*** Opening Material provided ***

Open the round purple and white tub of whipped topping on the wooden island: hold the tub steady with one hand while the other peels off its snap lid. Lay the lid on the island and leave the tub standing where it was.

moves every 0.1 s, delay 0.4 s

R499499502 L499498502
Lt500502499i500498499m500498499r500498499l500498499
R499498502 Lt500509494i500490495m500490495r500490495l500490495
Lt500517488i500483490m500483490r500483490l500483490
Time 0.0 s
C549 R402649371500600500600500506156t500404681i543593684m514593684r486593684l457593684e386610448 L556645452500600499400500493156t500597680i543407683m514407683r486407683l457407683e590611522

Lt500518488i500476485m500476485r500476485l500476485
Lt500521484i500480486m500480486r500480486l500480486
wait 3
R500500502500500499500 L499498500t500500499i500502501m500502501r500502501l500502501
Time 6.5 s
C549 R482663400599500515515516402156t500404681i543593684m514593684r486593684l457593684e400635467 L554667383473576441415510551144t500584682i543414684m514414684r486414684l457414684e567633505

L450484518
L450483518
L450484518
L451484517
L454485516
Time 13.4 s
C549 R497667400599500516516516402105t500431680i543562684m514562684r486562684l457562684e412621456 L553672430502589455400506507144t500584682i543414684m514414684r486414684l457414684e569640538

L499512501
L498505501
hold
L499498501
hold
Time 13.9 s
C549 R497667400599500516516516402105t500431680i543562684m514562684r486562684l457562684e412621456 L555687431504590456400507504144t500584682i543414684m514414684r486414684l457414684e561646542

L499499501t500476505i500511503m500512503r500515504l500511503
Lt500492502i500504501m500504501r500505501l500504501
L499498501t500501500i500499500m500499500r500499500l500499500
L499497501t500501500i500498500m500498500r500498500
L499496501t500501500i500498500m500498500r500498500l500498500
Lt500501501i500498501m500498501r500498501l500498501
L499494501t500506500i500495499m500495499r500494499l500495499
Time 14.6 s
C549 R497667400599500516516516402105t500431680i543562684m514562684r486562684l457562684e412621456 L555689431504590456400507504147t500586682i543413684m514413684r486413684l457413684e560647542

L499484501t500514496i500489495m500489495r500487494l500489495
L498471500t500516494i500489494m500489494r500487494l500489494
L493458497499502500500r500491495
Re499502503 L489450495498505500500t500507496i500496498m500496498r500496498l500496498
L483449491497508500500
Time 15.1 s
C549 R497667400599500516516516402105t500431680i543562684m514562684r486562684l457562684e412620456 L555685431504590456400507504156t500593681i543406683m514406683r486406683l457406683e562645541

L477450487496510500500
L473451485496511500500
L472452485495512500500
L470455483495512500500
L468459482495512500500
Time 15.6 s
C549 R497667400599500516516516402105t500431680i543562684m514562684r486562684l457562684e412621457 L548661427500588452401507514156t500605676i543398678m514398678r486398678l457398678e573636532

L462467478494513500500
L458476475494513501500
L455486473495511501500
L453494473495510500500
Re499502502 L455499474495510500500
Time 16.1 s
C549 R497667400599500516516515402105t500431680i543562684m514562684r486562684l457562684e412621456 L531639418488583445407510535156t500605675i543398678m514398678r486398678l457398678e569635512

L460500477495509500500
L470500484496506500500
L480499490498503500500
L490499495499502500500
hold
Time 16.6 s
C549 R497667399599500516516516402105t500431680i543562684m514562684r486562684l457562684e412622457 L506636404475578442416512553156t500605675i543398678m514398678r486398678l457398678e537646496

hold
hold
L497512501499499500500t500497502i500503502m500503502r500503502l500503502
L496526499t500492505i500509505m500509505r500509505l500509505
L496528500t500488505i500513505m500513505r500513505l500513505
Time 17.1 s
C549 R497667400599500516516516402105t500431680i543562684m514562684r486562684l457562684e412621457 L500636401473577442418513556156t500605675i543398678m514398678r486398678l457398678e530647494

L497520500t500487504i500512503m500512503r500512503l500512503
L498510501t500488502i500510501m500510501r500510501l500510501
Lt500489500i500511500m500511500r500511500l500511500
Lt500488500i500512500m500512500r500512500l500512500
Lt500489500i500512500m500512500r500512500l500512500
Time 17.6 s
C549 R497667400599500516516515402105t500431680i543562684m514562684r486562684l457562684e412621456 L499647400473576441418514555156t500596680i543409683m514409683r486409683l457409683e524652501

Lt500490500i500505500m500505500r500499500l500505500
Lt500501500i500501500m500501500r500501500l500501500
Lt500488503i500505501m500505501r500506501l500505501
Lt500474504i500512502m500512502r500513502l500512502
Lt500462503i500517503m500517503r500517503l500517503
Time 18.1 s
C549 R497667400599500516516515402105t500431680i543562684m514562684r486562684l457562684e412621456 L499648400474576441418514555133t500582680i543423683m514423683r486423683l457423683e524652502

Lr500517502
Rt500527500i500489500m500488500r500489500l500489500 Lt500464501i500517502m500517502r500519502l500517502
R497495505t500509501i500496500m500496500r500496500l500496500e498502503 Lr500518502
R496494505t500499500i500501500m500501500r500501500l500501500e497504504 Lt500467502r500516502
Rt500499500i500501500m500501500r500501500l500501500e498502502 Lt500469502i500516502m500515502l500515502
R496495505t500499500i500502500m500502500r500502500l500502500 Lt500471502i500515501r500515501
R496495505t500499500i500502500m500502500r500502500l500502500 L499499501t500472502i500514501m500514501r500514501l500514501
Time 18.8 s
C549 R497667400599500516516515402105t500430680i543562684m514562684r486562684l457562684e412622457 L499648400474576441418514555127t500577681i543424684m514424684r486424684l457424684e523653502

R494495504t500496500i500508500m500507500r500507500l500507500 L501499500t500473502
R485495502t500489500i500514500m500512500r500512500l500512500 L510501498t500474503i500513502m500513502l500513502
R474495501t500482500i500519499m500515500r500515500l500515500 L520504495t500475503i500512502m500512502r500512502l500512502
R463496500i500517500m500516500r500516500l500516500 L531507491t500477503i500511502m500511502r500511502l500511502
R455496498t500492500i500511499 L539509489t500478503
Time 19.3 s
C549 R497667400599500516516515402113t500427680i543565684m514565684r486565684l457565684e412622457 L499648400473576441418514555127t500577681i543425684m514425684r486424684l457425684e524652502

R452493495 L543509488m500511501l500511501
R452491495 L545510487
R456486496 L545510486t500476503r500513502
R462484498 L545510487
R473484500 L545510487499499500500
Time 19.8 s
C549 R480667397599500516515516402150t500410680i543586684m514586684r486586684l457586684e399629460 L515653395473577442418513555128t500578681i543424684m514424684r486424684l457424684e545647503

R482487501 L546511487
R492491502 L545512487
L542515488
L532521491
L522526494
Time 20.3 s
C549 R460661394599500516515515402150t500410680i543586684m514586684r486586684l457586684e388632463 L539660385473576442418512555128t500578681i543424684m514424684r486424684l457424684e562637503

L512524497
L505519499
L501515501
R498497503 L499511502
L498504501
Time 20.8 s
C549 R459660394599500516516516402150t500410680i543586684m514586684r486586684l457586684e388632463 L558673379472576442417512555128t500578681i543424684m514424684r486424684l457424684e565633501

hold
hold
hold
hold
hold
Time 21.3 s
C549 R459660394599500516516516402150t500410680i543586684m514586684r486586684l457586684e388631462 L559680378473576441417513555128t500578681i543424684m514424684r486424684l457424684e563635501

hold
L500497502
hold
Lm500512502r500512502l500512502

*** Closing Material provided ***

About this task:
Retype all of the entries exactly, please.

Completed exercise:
Open the round purple and white tub of whipped topping on the wooden island: hold the tub steady with one hand while the other peels off its snap lid. Lay the lid on the island and leave the tub standing where it was.

moves every 0.1 s, delay 0.4 s

R499499502 L499498502
Lt500502499i500498499m500498499r500498499l500498499
R499498502 Lt500509494i500490495m500490495r500490495l500490495
Lt500517488i500483490m500483490r500483490l500483490
Time 0.0 s
C549 R402649371500600500600500506156t500404681i543593684m514593684r486593684l457593684e386610448 L556645452500600499400500493156t500597680i543407683m514407683r486407683l457407683e590611522

Lt500518488i500476485m500476485r500476485l500476485
Lt500521484i500480486m500480486r500480486l500480486
wait 3
R500500502500500499500 L499498500t500500499i500502501m500502501r500502501l500502501
Time 6.5 s
C549 R482663400599500515515516402156t500404681i543593684m514593684r486593684l457593684e400635467 L554667383473576441415510551144t500584682i543414684m514414684r486414684l457414684e567633505

L450484518
L450483518
L450484518
L451484517
L454485516
Time 13.4 s
C549 R497667400599500516516516402105t500431680i543562684m514562684r486562684l457562684e412621456 L553672430502589455400506507144t500584682i543414684m514414684r486414684l457414684e569640538

L499512501
L498505501
hold
L499498501
hold
Time 13.9 s
C549 R497667400599500516516516402105t500431680i543562684m514562684r486562684l457562684e412621456 L555687431504590456400507504144t500584682i543414684m514414684r486414684l457414684e561646542

L499499501t500476505i500511503m500512503r500515504l500511503
Lt500492502i500504501m500504501r500505501l500504501
L499498501t500501500i500499500m500499500r500499500l500499500
L499497501t500501500i500498500m500498500r500498500
L499496501t500501500i500498500m500498500r500498500l500498500
Lt500501501i500498501m500498501r500498501l500498501
L499494501t500506500i500495499m500495499r500494499l500495499
Time 14.6 s
C549 R497667400599500516516516402105t500431680i543562684m514562684r486562684l457562684e412621456 L555689431504590456400507504147t500586682i543413684m514413684r486413684l457413684e560647542

L499484501t500514496i500489495m500489495r500487494l500489495
L498471500t500516494i500489494m500489494r500487494l500489494
L493458497499502500500r500491495
Re499502503 L489450495498505500500t500507496i500496498m500496498r500496498l500496498
L483449491497508500500
Time 15.1 s
C549 R497667400599500516516516402105t500431680i543562684m514562684r486562684l457562684e412620456 L555685431504590456400507504156t500593681i543406683m514406683r486406683l457406683e562645541

L477450487496510500500
L473451485496511500500
L472452485495512500500
L470455483495512500500
L468459482495512500500
Time 15.6 s
C549 R497667400599500516516516402105t500431680i543562684m514562684r486562684l457562684e412621457 L548661427500588452401507514156t500605676i543398678m514398678r486398678l457398678e573636532

L462467478494513500500
L458476475494513501500
L455486473495511501500
L453494473495510500500
Re499502502 L455499474495510500500
Time 16.1 s
C549 R497667400599500516516515402105t500431680i543562684m514562684r486562684l457562684e412621456 L531639418488583445407510535156t500605675i543398678m514398678r486398678l457398678e569635512

L460500477495509500500
L470500484496506500500
L480499490498503500500
L490499495499502500500
hold
Time 16.6 s
C549 R497667399599500516516516402105t500431680i543562684m514562684r486562684l457562684e412622457 L506636404475578442416512553156t500605675i543398678m514398678r486398678l457398678e537646496

hold
hold
L497512501499499500500t500497502i500503502m500503502r500503502l500503502
L496526499t500492505i500509505m500509505r500509505l500509505
L496528500t500488505i500513505m500513505r500513505l500513505
Time 17.1 s
C549 R497667400599500516516516402105t500431680i543562684m514562684r486562684l457562684e412621457 L500636401473577442418513556156t500605675i543398678m514398678r486398678l457398678e530647494

L497520500t500487504i500512503m500512503r500512503l500512503
L498510501t500488502i500510501m500510501r500510501l500510501
Lt500489500i500511500m500511500r500511500l500511500
Lt500488500i500512500m500512500r500512500l500512500
Lt500489500i500512500m500512500r500512500l500512500
Time 17.6 s
C549 R497667400599500516516515402105t500431680i543562684m514562684r486562684l457562684e412621456 L499647400473576441418514555156t500596680i543409683m514409683r486409683l457409683e524652501

Lt500490500i500505500m500505500r500499500l500505500
Lt500501500i500501500m500501500r500501500l500501500
Lt500488503i500505501m500505501r500506501l500505501
Lt500474504i500512502m500512502r500513502l500512502
Lt500462503i500517503m500517503r500517503l500517503
Time 18.1 s
C549 R497667400599500516516515402105t500431680i543562684m514562684r486562684l457562684e412621456 L499648400474576441418514555133t500582680i543423683m514423683r486423683l457423683e524652502

Lr500517502
Rt500527500i500489500m500488500r500489500l500489500 Lt500464501i500517502m500517502r500519502l500517502
R497495505t500509501i500496500m500496500r500496500l500496500e498502503 Lr500518502
R496494505t500499500i500501500m500501500r500501500l500501500e497504504 Lt500467502r500516502
Rt500499500i500501500m500501500r500501500l500501500e498502502 Lt500469502i500516502m500515502l500515502
R496495505t500499500i500502500m500502500r500502500l500502500 Lt500471502i500515501r500515501
R496495505t500499500i500502500m500502500r500502500l500502500 L499499501t500472502i500514501m500514501r500514501l500514501
Time 18.8 s
C549 R497667400599500516516515402105t500430680i543562684m514562684r486562684l457562684e412622457 L499648400474576441418514555127t500577681i543424684m514424684r486424684l457424684e523653502

R494495504t500496500i500508500m500507500r500507500l500507500 L501499500t500473502
R485495502t500489500i500514500m500512500r500512500l500512500 L510501498t500474503i500513502m500513502l500513502
R474495501t500482500i500519499m500515500r500515500l500515500 L520504495t500475503i500512502m500512502r500512502l500512502
R463496500i500517500m500516500r500516500l500516500 L531507491t500477503i500511502m500511502r500511502l500511502
R455496498t500492500i500511499 L539509489t500478503
Time 19.3 s
C549 R497667400599500516516515402113t500427680i543565684m514565684r486565684l457565684e412622457 L499648400473576441418514555127t500577681i543425684m514425684r486424684l457425684e524652502

R452493495 L543509488m500511501l500511501
R452491495 L545510487
R456486496 L545510486t500476503r500513502
R462484498 L545510487
R473484500 L545510487499499500500
Time 19.8 s
C549 R480667397599500516515516402150t500410680i543586684m514586684r486586684l457586684e399629460 L515653395473577442418513555128t500578681i543424684m514424684r486424684l457424684e545647503

R482487501 L546511487
R492491502 L545512487
L542515488
L532521491
L522526494
Time 20.3 s
C549 R460661394599500516515515402150t500410680i543586684m514586684r486586684l457586684e388632463 L539660385473576442418512555128t500578681i543424684m514424684r486424684l457424684e562637503

L512524497
L505519499
L501515501
R498497503 L499511502
L498504501
Time 20.8 s
C549 R459660394599500516516516402150t500410680i543586684m514586684r486586684l457586684e388632463 L558673379472576442417512555128t500578681i543424684m514424684r486424684l457424684e565633501

hold
hold
hold
hold
hold
Time 21.3 s
C549 R459660394599500516516516402150t500410680i543586684m514586684r486586684l457586684e388631462 L559680378473576441417513555128t500578681i543424684m514424684r486424684l457424684e563635501

hold
L500497502
hold
Lm500512502r500512502l500512502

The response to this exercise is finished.